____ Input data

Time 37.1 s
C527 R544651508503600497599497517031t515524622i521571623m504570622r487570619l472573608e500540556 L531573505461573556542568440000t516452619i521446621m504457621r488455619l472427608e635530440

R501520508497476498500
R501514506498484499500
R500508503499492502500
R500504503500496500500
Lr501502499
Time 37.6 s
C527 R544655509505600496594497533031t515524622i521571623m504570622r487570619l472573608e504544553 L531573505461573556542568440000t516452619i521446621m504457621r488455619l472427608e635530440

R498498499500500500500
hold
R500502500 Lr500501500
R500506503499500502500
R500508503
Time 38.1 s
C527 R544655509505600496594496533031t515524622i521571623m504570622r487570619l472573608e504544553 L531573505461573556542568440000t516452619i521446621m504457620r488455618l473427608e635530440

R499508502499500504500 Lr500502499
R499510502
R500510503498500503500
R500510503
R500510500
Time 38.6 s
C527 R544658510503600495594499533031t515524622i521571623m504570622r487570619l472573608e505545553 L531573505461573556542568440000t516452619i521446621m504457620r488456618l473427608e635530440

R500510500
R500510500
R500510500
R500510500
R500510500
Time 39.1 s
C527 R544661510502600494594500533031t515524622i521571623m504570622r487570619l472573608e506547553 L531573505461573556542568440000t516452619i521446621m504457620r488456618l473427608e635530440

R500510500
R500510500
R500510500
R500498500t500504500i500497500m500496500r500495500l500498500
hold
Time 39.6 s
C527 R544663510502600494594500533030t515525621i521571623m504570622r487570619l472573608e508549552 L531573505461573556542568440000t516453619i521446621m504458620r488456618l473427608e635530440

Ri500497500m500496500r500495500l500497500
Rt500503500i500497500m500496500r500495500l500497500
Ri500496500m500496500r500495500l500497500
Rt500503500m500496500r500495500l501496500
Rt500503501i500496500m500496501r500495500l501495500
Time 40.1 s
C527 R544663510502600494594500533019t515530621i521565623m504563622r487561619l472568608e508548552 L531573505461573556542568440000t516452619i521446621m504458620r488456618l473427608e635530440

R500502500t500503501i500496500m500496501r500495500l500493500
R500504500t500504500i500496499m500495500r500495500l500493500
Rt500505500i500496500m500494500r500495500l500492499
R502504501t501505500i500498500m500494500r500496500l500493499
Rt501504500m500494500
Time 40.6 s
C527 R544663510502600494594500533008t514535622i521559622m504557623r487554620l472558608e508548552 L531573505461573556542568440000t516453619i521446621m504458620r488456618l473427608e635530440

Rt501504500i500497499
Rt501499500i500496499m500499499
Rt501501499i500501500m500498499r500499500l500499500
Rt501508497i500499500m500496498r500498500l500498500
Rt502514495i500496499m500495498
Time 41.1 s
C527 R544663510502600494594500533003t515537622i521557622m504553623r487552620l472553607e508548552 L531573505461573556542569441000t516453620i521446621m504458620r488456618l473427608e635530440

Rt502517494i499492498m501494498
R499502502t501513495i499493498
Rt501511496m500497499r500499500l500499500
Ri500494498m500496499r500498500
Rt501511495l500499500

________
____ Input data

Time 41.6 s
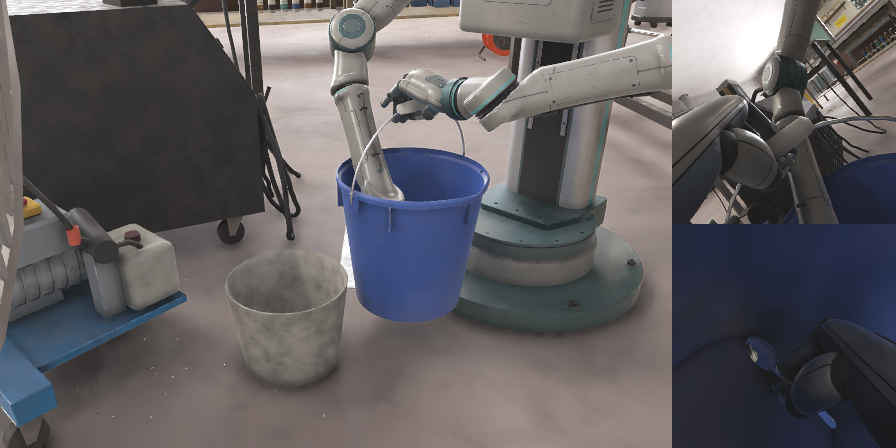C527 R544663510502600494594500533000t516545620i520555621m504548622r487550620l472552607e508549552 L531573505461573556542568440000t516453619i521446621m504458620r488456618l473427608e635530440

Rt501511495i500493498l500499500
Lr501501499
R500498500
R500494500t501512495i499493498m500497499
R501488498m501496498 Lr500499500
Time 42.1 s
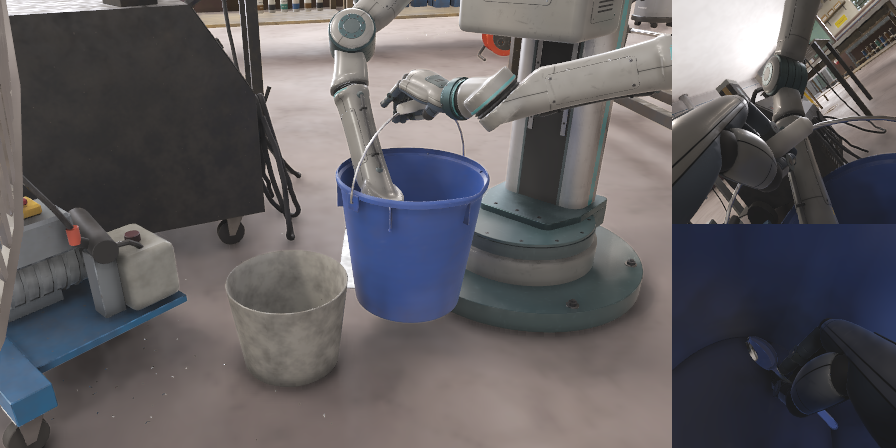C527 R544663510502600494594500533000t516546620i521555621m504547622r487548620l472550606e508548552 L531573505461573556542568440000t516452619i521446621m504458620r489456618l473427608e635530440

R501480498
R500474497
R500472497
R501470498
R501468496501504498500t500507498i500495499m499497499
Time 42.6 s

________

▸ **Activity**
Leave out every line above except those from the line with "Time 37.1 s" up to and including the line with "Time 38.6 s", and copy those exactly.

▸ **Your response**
Time 37.1 s
C527 R544651508503600497599497517031t515524622i521571623m504570622r487570619l472573608e500540556 L531573505461573556542568440000t516452619i521446621m504457621r488455619l472427608e635530440

R501520508497476498500
R501514506498484499500
R500508503499492502500
R500504503500496500500
Lr501502499
Time 37.6 s
C527 R544655509505600496594497533031t515524622i521571623m504570622r487570619l472573608e504544553 L531573505461573556542568440000t516452619i521446621m504457621r488455619l472427608e635530440

R498498499500500500500
hold
R500502500 Lr500501500
R500506503499500502500
R500508503
Time 38.1 s
C527 R544655509505600496594496533031t515524622i521571623m504570622r487570619l472573608e504544553 L531573505461573556542568440000t516452619i521446621m504457620r488455618l473427608e635530440

R499508502499500504500 Lr500502499
R499510502
R500510503498500503500
R500510503
R500510500
Time 38.6 s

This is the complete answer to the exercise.